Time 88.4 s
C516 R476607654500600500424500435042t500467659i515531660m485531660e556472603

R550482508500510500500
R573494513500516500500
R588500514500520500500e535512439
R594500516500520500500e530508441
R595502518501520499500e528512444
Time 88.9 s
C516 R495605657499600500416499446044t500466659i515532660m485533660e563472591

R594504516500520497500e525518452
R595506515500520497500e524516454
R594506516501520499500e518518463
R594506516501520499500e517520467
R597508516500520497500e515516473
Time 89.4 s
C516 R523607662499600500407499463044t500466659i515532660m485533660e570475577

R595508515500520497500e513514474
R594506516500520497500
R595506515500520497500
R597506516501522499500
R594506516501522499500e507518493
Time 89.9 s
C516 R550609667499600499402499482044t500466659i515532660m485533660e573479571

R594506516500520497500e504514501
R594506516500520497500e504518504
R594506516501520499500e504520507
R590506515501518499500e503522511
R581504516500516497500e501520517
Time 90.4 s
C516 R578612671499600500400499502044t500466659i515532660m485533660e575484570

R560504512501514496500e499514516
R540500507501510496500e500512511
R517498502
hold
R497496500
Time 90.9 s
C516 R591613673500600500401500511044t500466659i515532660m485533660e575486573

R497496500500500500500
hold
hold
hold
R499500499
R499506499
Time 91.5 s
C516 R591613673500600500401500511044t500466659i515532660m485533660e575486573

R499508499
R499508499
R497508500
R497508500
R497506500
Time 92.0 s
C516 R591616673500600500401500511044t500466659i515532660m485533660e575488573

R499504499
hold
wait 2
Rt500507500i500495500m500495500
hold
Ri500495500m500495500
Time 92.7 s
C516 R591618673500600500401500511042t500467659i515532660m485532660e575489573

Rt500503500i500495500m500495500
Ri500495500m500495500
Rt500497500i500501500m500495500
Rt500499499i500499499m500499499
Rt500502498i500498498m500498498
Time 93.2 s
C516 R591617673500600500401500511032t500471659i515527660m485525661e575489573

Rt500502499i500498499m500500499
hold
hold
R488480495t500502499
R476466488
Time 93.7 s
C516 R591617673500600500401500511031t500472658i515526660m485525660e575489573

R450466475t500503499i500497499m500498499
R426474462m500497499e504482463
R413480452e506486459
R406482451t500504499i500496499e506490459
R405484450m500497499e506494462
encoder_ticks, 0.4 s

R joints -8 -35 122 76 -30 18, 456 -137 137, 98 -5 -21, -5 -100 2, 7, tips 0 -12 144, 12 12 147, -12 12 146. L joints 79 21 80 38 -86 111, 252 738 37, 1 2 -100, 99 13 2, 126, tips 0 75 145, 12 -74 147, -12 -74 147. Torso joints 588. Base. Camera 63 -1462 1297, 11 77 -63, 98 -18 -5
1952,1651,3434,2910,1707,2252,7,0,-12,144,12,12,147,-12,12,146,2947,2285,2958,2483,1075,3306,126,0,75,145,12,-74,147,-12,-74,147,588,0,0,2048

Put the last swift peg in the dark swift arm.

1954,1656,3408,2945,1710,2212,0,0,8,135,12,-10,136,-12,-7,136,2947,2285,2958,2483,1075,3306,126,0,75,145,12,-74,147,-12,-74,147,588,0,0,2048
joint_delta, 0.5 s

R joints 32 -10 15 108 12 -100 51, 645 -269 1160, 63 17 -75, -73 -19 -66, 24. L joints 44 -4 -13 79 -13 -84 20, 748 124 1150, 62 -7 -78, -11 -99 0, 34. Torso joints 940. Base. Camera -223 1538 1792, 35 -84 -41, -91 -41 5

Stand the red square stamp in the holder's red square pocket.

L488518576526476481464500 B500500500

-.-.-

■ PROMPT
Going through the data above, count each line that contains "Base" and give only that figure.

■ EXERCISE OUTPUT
2